O presidente da Comissão de Assuntos Econômicos (CAE) do Senado, Delcídio do Amaral (PT-MS), avocou ontem a relatoria do Projeto de Lei Complementar (PLC) 102/2007, de autoria do ex-senador Arthur Virgílio, que disciplina o sistema financeiro nacional. Delcídio disse ao Valor que vai elaborar um novo parecer ao projeto, mas não incluirá no seu texto a autonomia operacional do Banco Central. "Pelo entendimento que temos com o ministro Joaquim Levy [da Fazenda], não trataremos deste assunto [autonomia do BC] no parecer", informou. "Vamos regular outras questões do sistema financeiro".

O parecer anterior ao projeto, elaborado pelo ex-senador Francisco Dornelles (PP-RJ), previa a autonomia operacional do BC, cujo presidente e diretores teriam mandatos. Depois que Dornelles apresentou o seu parecer, em abril de 2013, o projeto ficou parado na CAE até o fim de 2014, pois o governo era contra a proposta. Ele foi, então, arquivado.

Em 4 de março deste ano, o senador Antonio Anastasia (PSDB-MG) e outros senadores apresentaram requerimento solicitando o desarquivamento do projeto. No dia 10, o requerimento foi aprovado pelo plenário do Senado e o projeto retornou à CAE para ser apreciado.

O desarquivamento do projeto coincidiu com as declarações do presidente do Senado, Renan Calheiros (PMDB-AL), favoráveis à autonomia do BC. Mas, segundo Anastasia, as duas iniciativas não guardam relação. O senador tucano se disse feliz com a intenção do presidente da Casa de debater o tema, mas sublinhou não haver por ora uma articulação entre eles.

O assunto foi levado ao ministro Levy, há uma semana, quando ele esteve no gabinete de Renan. Na saída do encontro, o senador Romero Jucá (PMDB-RR), que participou a conversa, afirmou que seu partido defenderá a autonomia formal do BC, com a formulação de um projeto sobre o tema.

Ao Valor, o líder do PMDB no Senado, Eunício de Oliveira (CE), afirmou, no entanto, que esta ainda não é uma bandeira do partido. "Foi uma colocação do Renan. O PMDB, por enquanto, não está discutindo essa mudança. Se as conversas avançarem, o partido irá fechar uma posição, mas neste momento é uma iniciativa do presidente do Senado", pontuou.

Durante a campanha presidencial do ano passado, o PT e a presidente Dilma Rousseff fizeram pesados ataques à proposta da candidata Marina Silva (PSB) de dar autonomia ao BC. Em inserções produzidas pelo marqueteiro João Santana, a propaganda petista afirmava que a mudança "significaria entregar aos banqueiros um grande poder de decisão" sobre a vida da população, que poderia afetar empregos, salários e retirar o poder de compra.
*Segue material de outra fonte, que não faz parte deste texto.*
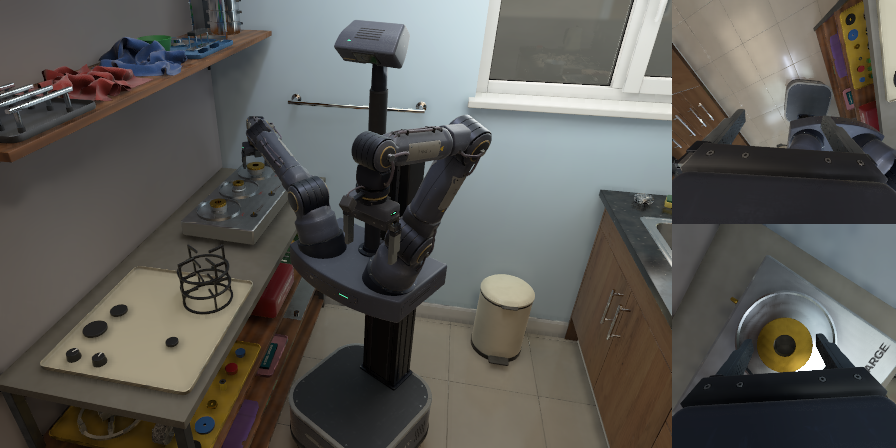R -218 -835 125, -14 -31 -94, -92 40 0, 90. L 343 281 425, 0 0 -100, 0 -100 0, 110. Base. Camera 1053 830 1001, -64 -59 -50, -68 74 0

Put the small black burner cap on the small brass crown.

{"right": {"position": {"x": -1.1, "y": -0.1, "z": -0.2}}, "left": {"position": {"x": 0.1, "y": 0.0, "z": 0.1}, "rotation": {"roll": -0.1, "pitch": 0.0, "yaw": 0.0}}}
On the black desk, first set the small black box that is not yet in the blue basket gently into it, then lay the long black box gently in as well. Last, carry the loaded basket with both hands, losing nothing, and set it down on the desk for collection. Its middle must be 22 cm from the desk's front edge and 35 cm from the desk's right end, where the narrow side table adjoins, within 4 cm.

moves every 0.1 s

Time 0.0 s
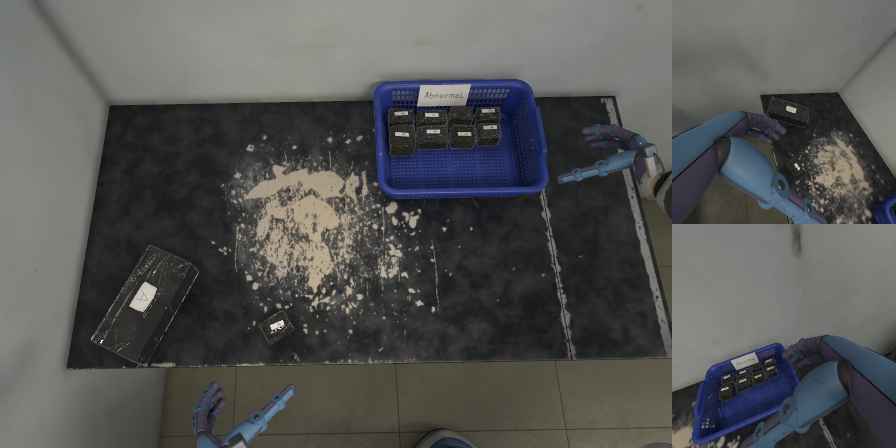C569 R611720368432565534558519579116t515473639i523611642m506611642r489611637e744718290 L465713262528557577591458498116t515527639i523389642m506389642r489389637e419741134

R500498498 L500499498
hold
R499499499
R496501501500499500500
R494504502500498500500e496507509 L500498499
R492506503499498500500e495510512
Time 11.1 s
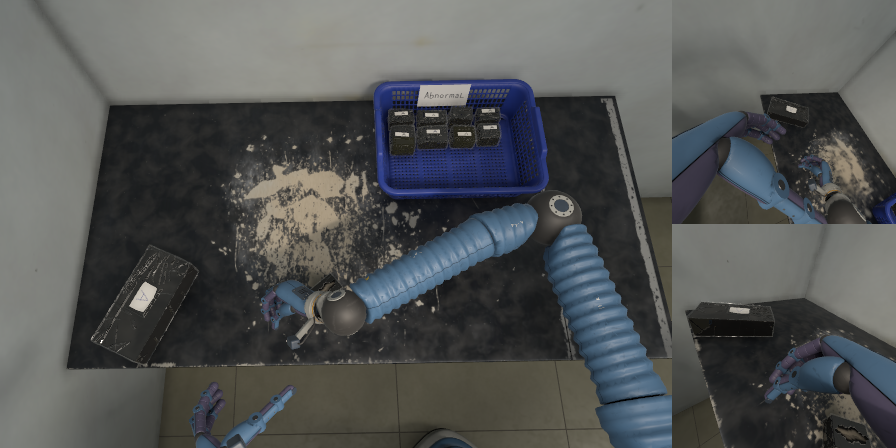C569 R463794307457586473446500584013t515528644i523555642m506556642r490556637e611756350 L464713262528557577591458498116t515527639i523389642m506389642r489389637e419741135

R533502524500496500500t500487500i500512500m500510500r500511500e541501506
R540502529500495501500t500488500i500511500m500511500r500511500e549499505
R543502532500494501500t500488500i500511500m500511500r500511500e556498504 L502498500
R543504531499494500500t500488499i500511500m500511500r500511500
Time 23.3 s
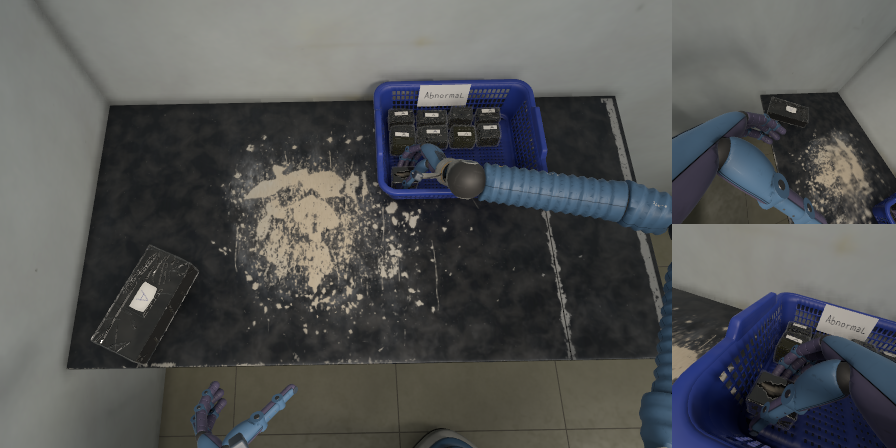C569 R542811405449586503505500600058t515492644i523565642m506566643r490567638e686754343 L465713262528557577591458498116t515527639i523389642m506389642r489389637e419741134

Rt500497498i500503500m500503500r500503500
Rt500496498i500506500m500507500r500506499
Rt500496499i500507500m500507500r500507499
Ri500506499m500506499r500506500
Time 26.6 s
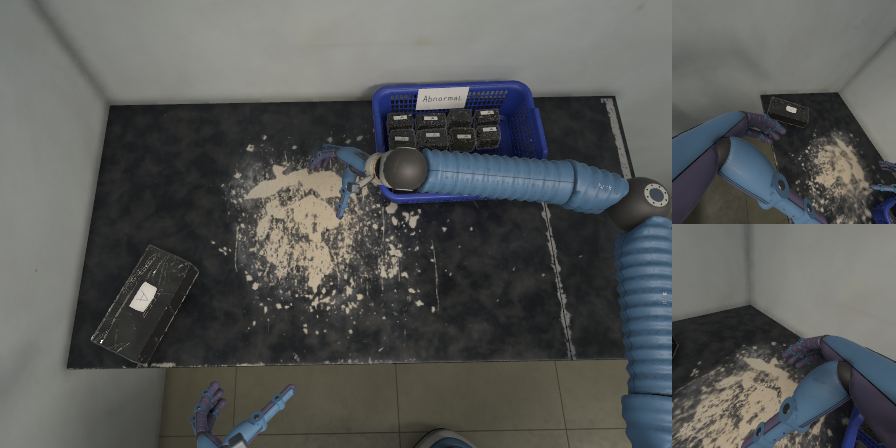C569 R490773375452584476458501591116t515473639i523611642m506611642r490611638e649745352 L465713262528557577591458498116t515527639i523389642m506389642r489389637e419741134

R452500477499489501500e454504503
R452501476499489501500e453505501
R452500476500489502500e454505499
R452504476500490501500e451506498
Pratos de comida vazios ilustravam a peça, que teve papel importante na estratégia de desconstrução da candidata do PSB.

Renan, segundo interlocutores, trouxe a questão do BC à baila mais para fazer um novo contraponto ao governo do que por considerar a medida crucial ao ajuste da economia do país. É um tema que o presidente do Senado, disseram, domina pouco. A manutenção de seu nome na imprensa junto a pautas que afrontam o governo, no entanto, muito lhe agrada, assim como afastam dele os incômodos holofotes da Operação Lava-Jato. Renan está entre aqueles com pedido de abertura de inquérito pela Procuradoria-Geral da República.

O ex-senador Francisco Dornelles, atual vice-governador do Rio de Janeiro, acredita que sem apoio do governo dificilmente um projeto de autonomia do BC será aprovado. Para ele, muita gente não entende o que significa essa proposta. "O nome certo é autonomia operacional, pois as metas da política monetária continuarão sendo definidas pelo Conselho Monetário Nacional (CMN)", disse ontem ao Valor. "Caberia ao BC executar essa política, tendo, para isso, autonomia operacional".
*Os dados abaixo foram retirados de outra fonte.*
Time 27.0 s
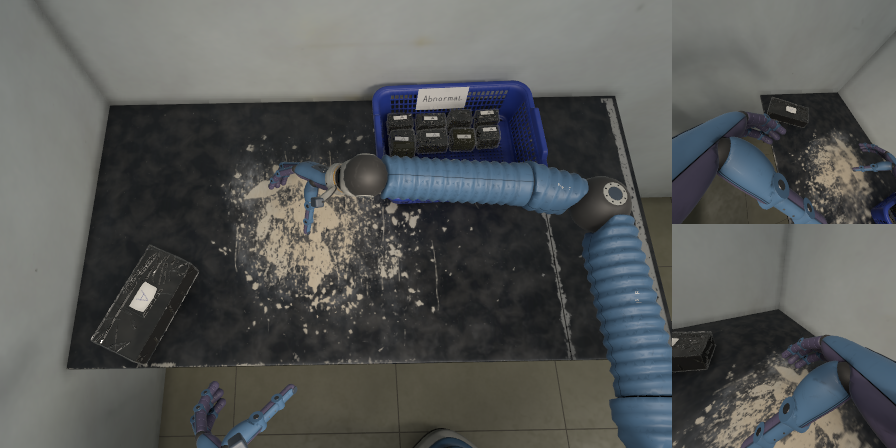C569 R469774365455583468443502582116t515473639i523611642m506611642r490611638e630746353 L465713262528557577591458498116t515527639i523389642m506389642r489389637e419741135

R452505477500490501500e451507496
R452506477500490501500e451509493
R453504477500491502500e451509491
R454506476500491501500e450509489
No substitutivo apresentado por Dornelles, o presidente e os diretores do BC só perderiam seus mandatos em caso de renúncia, aposentadoria compulsória, condenação judicial transitada em julgado ou demissão pelo presidente da República, devidamente justificada e previamente aprovada pelo Senado Federal, mediante votação secreta. Mesmo assim, só nas hipóteses de gestão conducente a grave prejuízo à economia nacional ou descumprimento de metas estabelecidas pelo CMN.

Em novembro de 2013, a CAE aprovou requerimento de Dornelles para que fossem ouvidos sobre o projeto o ministro da Fazenda, o presidente do Banco Central e o presidente da Federação Brasileira de Bancos (Febraban). Delcídio do Amaral disse ontem que vai realizar essas audiências, pois há muitos aspectos da regulação do sistema financeiro que precisam ser discutidos.